Unbalanced_scales_polpov

Should Mandatory Arbitration Be Regulated?

July 25, 2012

     “Mandatory arbitration” provisions have come under harsh criticism in recent years. (Since all pre-dispute agreements to arbitrate are “mandatory,” it would be more precise to state that pre-dispute arbitration agreements between parties with unequal bargaining power have raised concerns about their “fairness,” but I will use the shorthand “mandatory arbitration” here.) Such provisions are common in consumer, financial and employment agreements, and increasingly seen in healthcare. Opponents of mandatory arbitration assert that agreements to arbitrate in certain circumstances can be fair only if freely entered into after a dispute arises. The proposed Arbitration Fairness Act of 2009 (now 2011) adopts this stance, and would render unenforceable all pre-dispute arbitration agreements in employment, consumer, franchise and civil rights matters.

      A welcome alternative to the drumbeat of the “Arbitration Fairness” movement is presented by Miles B. Farmer\’s Note in the Yale Law Journal entitled “Mandatory and Fair? A Better System of Mandatory Arbitration.”  If you have any interest in the debate over “mandatory arbitration” and the Arbitration Fairness Act, I recommend that you read this Note in its entirety.

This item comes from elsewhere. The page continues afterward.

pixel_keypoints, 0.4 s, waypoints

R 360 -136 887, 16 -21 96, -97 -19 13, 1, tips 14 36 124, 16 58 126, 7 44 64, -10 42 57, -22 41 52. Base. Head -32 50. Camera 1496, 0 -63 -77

     Mr. Farmer identifies arbitrator bias resulting from the “repeat player” phenomenon as the primary source of unfairness in mandatory arbitration. But he concludes that outlawing all predispute arbitration agreements between parties of unequal bargaining power would be like throwing the baby out with the bathwater. As he explains, the benefits to society and the parties from the widespread use of arbitration in these cases should be maintained.

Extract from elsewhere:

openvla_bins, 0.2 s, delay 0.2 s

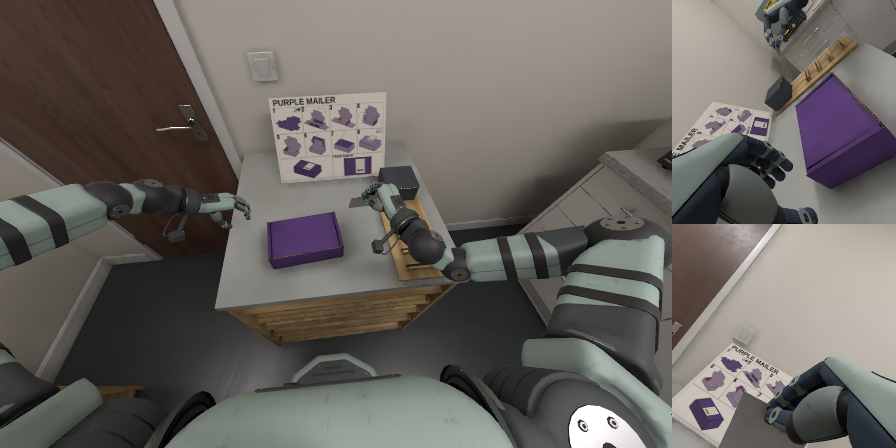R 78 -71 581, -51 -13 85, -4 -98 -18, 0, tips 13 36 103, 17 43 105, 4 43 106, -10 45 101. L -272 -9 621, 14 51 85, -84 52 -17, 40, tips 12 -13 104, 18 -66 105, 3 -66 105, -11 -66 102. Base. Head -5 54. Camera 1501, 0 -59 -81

     The Note proposes the creation of a state or federal regulatory regime under which providers of arbitration services (e.g, the American Arbitration Association) would be required to report data on the selection and use of particular arbitrators for repeat players, and the arbitrators\’ awards in those repeat cases. Arbitration providers would be required to demonstrate that the arbitrator selection process resulted in decisions which, in the aggregate, appeared fair to both sides when compared with (i) a range of outcomes deemed “fair,” and (ii) outcomes reported by other arbitration providers. A failure to report required data, to abide by the required arbitrator selection process, or to achieve a “fair” balance of outcomes (in the aggregate), would subject the arbitration provider and the drafter of the arbitration provision to an enforcement action by a designated law enforcement agency (including financial remedies).

     Mr. Farmer would not provide for a challenge to the outcome of any particular arbitration award (thereby retaining each arbitration\’s finality, and avoiding preemption by the Federal Arbitration Act). Further, he would not provide for a private right of action to enforce the regulatory regime.

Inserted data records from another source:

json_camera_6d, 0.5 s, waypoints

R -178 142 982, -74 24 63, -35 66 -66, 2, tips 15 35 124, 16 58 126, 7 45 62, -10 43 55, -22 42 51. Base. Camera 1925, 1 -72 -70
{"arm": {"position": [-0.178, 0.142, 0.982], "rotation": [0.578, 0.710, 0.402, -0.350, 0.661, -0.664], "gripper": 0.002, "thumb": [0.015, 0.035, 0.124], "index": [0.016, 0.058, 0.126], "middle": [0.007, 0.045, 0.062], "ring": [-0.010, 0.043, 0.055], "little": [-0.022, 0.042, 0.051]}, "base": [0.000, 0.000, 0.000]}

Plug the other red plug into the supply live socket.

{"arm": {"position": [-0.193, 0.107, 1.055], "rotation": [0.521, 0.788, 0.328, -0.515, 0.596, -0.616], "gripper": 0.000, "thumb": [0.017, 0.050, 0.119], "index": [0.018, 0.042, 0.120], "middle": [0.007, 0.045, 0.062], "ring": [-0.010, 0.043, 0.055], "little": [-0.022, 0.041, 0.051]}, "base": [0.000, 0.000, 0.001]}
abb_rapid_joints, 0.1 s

     The Note focuses the attention of the “mandatory arbitration” debate where it belongs: on the abuses that can taint the outcomes in repeat player cases. It correctly rejects the Arbitration Fairness Act as overkill and protects individual arbitration awards from challenge by unhappy parties. Requiring arbitration providers to demonstrate fairness in the arbitrator selection process for repeat players would be feasible and effective, although I would prefer to see this occur as a result of market forces than by way of government regulation.

     Where Mr. Farmer loses me is in the suggestion that the outcomes of all cases administered by an arbitration provider for a repeat player should be assessed, in the aggregate, for their “fairness.”  Although an arbitrator who ruled in favor of a repeat player in 100% of a large number of cases probably has some explaining to do, a “50-50” split of outcomes is not necessarily fair and just. A fair and just split is the one that results from the decisions of unbiased arbitrators appointed in accordance with the selection rules Mr. Farmer advocates, whatever that split may be. Setting a “50-50,” “60-40,” or any other split as the “fair” standard for arbitration providers to achieve would have the perverse result of requiring those providers to recruit, select and instruct their arbitrators on outcomes –  exactly the kind of interference that created the original problem.

     Rules for the selection of qualified, unbiased arbitrators should be strictly applied, as should ethical constraints relating to cases involving repeat players. A sufficient rotation of arbitrators should be appointed for any repeat player to assure that undue familiarity will not occur. Arbitration providers should embrace these efforts, and make them an important and transparent part of what they offer both parties to a “mandatory arbitration.” But arbitration providers and the government should stay away from selecting particular arbitrators in an effort to assure some preconceived, “fair” mix of outcomes.

     Bias for and bias against a repeat player are equally bad. You either trust the arbitrators you\’ve picked or you don\’t. If you don\’t, you should look elsewhere.